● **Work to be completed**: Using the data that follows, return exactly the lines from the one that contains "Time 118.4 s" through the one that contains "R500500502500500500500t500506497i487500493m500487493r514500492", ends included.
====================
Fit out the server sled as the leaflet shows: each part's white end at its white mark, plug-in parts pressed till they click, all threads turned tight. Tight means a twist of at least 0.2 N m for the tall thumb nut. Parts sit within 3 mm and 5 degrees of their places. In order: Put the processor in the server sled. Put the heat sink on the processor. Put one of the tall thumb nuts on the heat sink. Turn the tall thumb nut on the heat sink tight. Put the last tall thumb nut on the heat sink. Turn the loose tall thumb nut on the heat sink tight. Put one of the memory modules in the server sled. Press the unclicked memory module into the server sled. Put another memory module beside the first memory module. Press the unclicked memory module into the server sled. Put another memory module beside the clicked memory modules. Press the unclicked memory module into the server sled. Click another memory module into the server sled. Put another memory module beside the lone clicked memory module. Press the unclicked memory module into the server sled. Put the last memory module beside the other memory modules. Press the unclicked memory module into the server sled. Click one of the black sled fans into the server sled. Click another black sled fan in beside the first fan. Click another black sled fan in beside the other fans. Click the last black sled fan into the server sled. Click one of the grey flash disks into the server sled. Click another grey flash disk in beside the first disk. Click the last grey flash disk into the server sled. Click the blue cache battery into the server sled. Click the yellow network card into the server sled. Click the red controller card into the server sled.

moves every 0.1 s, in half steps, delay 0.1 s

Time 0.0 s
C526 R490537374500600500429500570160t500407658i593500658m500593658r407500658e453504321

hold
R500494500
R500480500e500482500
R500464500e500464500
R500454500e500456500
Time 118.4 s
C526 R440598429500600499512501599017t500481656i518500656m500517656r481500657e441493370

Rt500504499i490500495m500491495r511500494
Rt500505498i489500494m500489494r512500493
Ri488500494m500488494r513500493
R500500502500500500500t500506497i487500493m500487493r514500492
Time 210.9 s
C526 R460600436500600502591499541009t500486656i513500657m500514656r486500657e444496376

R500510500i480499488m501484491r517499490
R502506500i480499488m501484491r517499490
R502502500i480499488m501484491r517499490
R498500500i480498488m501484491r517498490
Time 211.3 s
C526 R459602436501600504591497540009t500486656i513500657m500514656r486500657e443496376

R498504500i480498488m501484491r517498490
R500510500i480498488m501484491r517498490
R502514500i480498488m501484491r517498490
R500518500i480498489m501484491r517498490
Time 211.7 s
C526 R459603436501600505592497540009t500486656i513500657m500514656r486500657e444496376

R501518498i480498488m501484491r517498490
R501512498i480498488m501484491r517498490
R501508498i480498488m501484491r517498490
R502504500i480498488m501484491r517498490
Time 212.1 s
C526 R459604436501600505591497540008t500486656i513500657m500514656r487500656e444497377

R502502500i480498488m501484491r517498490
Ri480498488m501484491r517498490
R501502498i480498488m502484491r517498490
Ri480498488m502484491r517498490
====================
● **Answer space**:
Time 118.4 s
C526 R440598429500600499512501599017t500481656i518500656m500517656r481500657e441493370

Rt500504499i490500495m500491495r511500494
Rt500505498i489500494m500489494r512500493
Ri488500494m500488494r513500493
R500500502500500500500t500506497i487500493m500487493r514500492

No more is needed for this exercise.